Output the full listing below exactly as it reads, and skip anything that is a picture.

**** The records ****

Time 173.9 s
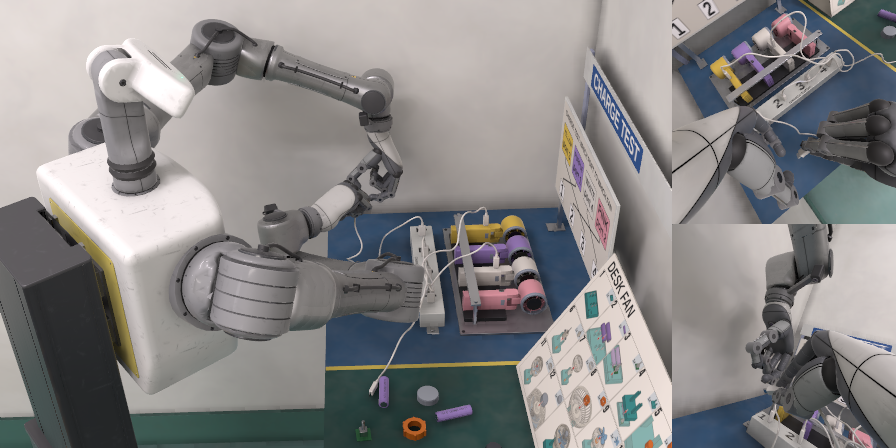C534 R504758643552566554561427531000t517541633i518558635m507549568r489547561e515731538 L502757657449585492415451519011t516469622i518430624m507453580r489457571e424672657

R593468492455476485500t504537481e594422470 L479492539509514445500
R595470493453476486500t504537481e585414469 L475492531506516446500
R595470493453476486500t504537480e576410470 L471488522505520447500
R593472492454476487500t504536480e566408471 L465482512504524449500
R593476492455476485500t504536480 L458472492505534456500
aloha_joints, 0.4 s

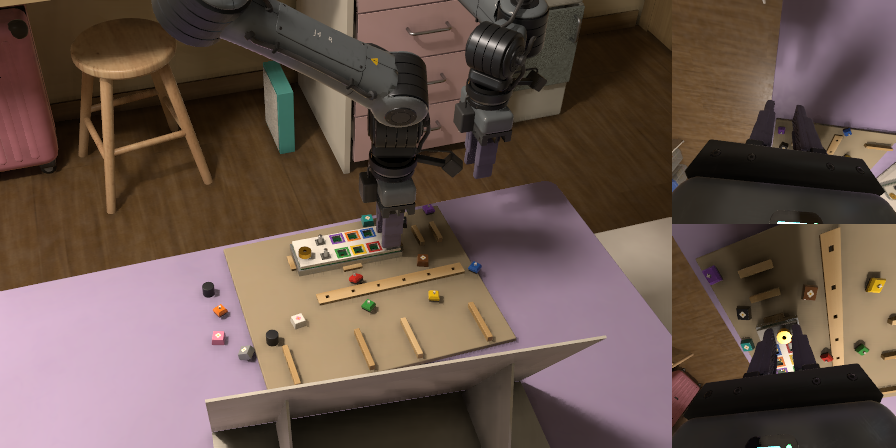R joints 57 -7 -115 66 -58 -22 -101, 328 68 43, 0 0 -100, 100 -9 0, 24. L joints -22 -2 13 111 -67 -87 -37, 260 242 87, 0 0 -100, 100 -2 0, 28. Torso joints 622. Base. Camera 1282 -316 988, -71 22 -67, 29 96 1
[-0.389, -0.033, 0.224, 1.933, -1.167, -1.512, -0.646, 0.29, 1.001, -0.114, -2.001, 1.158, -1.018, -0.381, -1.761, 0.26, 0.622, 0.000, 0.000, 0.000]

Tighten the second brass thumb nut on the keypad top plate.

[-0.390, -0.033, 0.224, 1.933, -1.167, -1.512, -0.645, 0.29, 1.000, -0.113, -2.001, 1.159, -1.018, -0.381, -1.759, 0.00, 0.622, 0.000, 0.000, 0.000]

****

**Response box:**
Time 173.9 s
C534 R504758643552566554561427531000t517541633i518558635m507549568r489547561e515731538 L502757657449585492415451519011t516469622i518430624m507453580r489457571e424672657

R593468492455476485500t504537481e594422470 L479492539509514445500
R595470493453476486500t504537481e585414469 L475492531506516446500
R595470493453476486500t504537480e576410470 L471488522505520447500
R593472492454476487500t504536480e566408471 L465482512504524449500
R593476492455476485500t504536480 L458472492505534456500
aloha_joints, 0.4 s

R joints 57 -7 -115 66 -58 -22 -101, 328 68 43, 0 0 -100, 100 -9 0, 24. L joints -22 -2 13 111 -67 -87 -37, 260 242 87, 0 0 -100, 100 -2 0, 28. Torso joints 622. Base. Camera 1282 -316 988, -71 22 -67, 29 96 1
[-0.389, -0.033, 0.224, 1.933, -1.167, -1.512, -0.646, 0.29, 1.001, -0.114, -2.001, 1.158, -1.018, -0.381, -1.761, 0.26, 0.622, 0.000, 0.000, 0.000]

Tighten the second brass thumb nut on the keypad top plate.

[-0.390, -0.033, 0.224, 1.933, -1.167, -1.512, -0.645, 0.29, 1.000, -0.113, -2.001, 1.159, -1.018, -0.381, -1.759, 0.00, 0.622, 0.000, 0.000, 0.000]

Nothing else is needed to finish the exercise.